Les services de l’asile sont débordés

Parmi les autres mesures annoncées lundi par le gouvernement figurent le renforcement des patrouilles en mer Egée, la poursuite des transferts de migrants des îles vers le continent, la construction de centres fermés pour les illégaux ou ceux dont l’asile a été refusé, ou encore la refonte du système de l’asile.
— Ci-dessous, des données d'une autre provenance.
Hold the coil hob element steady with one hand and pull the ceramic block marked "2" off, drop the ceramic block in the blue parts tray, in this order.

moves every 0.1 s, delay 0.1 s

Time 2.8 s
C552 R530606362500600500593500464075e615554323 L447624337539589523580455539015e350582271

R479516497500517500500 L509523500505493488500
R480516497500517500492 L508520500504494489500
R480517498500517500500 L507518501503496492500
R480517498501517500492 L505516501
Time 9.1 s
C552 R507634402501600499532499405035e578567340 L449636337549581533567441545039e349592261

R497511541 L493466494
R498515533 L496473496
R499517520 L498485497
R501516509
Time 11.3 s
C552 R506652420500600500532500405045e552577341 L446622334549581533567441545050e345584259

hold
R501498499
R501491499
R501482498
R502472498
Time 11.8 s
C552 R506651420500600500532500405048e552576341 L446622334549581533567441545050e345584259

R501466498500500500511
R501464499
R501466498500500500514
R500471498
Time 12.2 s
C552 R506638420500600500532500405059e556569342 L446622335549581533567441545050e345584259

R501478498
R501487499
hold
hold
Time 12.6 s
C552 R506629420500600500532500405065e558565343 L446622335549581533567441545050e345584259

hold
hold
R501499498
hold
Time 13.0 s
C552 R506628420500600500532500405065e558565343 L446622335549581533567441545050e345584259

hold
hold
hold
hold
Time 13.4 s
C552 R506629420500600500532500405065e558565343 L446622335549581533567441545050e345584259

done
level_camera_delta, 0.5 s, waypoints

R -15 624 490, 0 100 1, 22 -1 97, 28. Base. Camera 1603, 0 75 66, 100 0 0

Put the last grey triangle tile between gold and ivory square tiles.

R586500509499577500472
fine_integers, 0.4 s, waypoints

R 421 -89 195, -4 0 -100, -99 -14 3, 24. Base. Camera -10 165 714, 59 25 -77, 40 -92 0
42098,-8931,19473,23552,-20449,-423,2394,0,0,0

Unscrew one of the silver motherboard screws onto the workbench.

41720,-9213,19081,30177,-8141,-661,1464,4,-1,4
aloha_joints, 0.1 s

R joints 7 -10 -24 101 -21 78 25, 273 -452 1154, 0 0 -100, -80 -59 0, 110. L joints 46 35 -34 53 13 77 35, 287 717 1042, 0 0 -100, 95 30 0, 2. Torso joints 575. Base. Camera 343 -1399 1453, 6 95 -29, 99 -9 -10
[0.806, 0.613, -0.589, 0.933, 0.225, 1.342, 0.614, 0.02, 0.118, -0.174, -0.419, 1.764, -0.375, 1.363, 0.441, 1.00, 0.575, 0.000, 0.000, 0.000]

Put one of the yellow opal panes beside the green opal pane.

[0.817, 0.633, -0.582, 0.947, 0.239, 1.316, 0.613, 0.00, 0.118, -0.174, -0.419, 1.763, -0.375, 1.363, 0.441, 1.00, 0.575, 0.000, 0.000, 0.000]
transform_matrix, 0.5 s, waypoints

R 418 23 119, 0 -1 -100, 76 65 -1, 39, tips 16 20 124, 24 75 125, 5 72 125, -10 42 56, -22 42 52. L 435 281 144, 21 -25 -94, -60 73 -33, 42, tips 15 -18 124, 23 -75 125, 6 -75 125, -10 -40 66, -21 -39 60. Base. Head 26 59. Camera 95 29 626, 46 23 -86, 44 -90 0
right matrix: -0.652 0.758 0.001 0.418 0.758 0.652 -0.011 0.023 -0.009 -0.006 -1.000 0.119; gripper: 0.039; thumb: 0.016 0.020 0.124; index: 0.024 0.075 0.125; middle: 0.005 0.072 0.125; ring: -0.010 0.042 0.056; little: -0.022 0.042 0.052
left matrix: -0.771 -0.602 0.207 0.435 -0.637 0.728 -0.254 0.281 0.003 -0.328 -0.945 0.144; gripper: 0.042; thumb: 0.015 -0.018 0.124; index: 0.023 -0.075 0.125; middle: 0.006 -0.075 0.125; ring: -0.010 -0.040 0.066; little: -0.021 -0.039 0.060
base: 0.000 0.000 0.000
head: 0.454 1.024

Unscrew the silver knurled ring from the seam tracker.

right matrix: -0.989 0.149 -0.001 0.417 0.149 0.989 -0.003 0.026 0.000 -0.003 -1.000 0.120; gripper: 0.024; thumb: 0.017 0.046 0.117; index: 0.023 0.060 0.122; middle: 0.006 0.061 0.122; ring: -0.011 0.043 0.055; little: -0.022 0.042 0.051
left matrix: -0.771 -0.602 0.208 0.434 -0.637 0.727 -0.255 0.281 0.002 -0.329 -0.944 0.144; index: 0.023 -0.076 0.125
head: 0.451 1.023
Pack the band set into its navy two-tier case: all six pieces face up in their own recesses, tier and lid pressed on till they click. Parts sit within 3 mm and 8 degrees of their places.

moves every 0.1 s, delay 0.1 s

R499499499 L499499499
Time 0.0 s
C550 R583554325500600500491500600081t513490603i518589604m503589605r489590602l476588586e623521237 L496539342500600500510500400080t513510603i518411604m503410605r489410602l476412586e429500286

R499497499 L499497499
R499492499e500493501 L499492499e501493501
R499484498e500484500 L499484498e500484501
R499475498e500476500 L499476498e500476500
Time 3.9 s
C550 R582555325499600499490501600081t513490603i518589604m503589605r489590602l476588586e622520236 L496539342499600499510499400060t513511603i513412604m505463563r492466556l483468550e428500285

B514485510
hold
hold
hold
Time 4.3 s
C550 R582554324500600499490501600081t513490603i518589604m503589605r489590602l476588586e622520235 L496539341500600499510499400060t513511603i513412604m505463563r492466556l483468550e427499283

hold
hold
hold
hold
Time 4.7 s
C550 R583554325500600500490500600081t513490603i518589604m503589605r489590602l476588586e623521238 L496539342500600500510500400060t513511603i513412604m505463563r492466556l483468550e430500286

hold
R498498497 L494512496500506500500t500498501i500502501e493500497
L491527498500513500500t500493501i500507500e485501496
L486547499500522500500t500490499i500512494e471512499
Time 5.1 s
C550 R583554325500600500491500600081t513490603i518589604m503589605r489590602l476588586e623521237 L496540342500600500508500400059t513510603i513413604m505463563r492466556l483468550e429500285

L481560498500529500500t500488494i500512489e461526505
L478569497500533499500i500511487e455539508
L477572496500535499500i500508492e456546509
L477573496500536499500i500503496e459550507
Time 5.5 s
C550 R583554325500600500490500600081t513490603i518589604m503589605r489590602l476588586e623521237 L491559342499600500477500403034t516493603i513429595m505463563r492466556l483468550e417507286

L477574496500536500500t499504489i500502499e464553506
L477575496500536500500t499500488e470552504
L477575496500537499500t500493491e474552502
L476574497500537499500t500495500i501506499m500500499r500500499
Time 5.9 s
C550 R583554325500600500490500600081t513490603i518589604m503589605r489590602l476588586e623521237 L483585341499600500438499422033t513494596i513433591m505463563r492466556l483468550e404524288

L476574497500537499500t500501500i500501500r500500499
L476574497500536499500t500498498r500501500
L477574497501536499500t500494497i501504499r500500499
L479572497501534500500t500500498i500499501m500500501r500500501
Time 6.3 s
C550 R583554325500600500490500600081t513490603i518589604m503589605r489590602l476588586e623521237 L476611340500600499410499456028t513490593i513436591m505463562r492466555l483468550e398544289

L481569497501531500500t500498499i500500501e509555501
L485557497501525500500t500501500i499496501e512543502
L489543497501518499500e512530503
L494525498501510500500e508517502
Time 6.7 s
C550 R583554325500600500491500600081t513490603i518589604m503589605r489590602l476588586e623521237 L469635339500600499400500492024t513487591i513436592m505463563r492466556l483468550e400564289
Le pacte entre Bruxelles et Ankara, entré en vigueur le 20 mars 2016, prévoit le renvoi en Turquie des migrants illégaux arrivant sur les îles grecques proches de la Turquie (généralement Lesbos, Chios, Kos, Leros et Samos) et des réfugiés syriens pour lesquels la Turquie est considérée comme « un pays sûr ». Il a fait drastiquement baisser le nombre d’arrivées, après la vague qui avait vu passer un million de personnes, en majorité des Syriens, par la Grèce vers le reste de l’UE en 2015 et début 2016.

Cependant, la plupart des personnes arrivées sur les îles grecques depuis mars 2016 ont demandé l’asile en Grèce pour échapper au renvoi. Les services de l’asile sont débordés et les autorités grecques avaient jusqu’à présent laissé les personnes sur les îles, à l’exception des plus vulnérables, en attendant la réponse définitive à leur demande d’asile. Le gouvernement de gauche d’Alexis Tsipras estimait que les termes du pacte ne permettaient pas de renvoyer en Turquie une personne déboutée de l’asile si elle ne se trouvait pas physiquement sur l’île où elle est arrivée.